Official Responses and Unresolved Questions
The question of whether Paul Bateson was a serial killer remains one of the great open wounds of the era. While Bateson boasted to acquaintances about committing other murders, law enforcement never definitively linked him to the other bodies found in the Hudson.

"Those six bodies were never even identified," Schwarz notes. "I don’t think this was investigated very thoroughly by the police. It was just a bunch of gay guys that got killed, so the attitude was: ‘Who cares?’"
The failure of the justice system to identify the other victims reflects the systemic devaluation of gay lives during that decade. Today, there is no conclusive evidence that Bateson was responsible for the broader string of murders, leaving a void where closure should be. It is a testament to the era’s institutional indifference that these cases remain largely unsolved.
The Cultural and Human Legacy
As Mineshaft: The Cruising Murders premieres at Tribeca, the location carries a poignant irony. The festival takes place within walking distance of Julius’—the bar where Verrill met Geary—and the Meatpacking District, where the real-life Mineshaft bar once stood.
Watching the original Cruising today is a jarring experience, not only for its depiction of the leather subculture but for its accidental documentation of a world on the precipice of tragedy. The film was shot in the summer of 1979, just two years before the first cases of HIV were reported in the United States. Many of the extras in the film—often cast from the very bars that were the centers of that community—would soon fall victim to the AIDS crisis.
"If you look at the bar scenes in Cruising, you have to wonder how many of those guys would be alive a year or two or five years later," Schwarz reflects. "Friedkin cast real men in the leather scene and porn stars as extras. It’s a time capsule of a generation that was about to be decimated."

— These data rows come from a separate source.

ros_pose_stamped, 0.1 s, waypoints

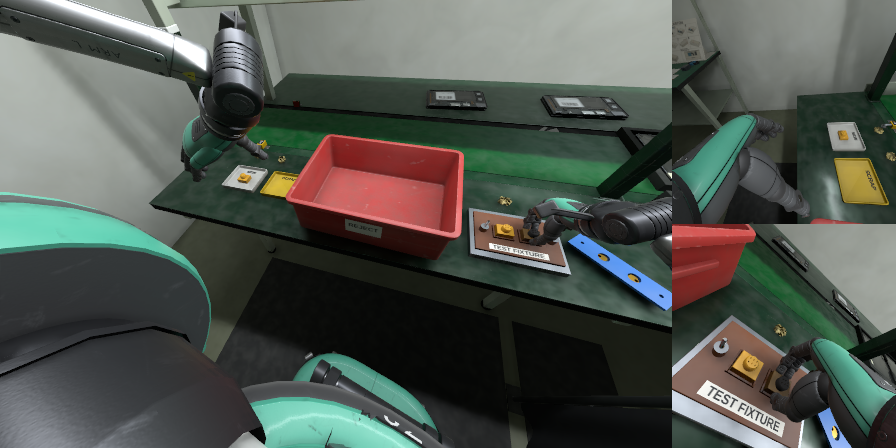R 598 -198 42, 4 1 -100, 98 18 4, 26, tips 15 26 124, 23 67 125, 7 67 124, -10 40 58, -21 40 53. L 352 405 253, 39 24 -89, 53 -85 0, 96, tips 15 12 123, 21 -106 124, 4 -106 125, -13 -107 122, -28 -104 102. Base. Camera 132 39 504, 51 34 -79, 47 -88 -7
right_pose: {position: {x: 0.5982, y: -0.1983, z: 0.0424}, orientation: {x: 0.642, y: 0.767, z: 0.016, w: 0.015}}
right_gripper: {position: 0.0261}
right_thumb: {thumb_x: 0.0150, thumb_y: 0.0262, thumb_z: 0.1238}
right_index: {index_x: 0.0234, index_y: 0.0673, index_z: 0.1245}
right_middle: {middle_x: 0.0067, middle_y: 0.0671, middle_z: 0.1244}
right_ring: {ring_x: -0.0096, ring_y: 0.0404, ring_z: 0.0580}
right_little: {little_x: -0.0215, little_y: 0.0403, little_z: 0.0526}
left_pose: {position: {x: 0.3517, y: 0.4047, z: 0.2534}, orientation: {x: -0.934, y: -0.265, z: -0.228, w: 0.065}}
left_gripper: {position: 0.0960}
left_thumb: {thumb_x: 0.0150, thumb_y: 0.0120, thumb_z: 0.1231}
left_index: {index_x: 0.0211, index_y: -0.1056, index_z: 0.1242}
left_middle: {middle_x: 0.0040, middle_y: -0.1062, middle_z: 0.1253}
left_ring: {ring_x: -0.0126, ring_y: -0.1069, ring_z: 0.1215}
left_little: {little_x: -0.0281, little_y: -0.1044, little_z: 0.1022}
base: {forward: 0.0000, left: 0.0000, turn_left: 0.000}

Conclusion: Reclaiming the Narrative
The enduring legacy of Cruising is no longer just about the controversy of its release or the brilliance of its cinematography. Through the work of documentarians like Jeffrey Schwarz, the film has become a gateway to a deeper, more empathetic understanding of the past.
By centering the lives of men like Addison Verrill, the narrative shifts from one of exploitation to one of remembrance. It is a reminder that behind every "gritty" true-crime story are real lives, real loves, and families who continue to carry the weight of those losses. As we look back at the shadows of the 1970s, we are not just analyzing a film; we are honoring the men who lived, loved, and died in the vibrant, dangerous, and transformative era that preceded our own.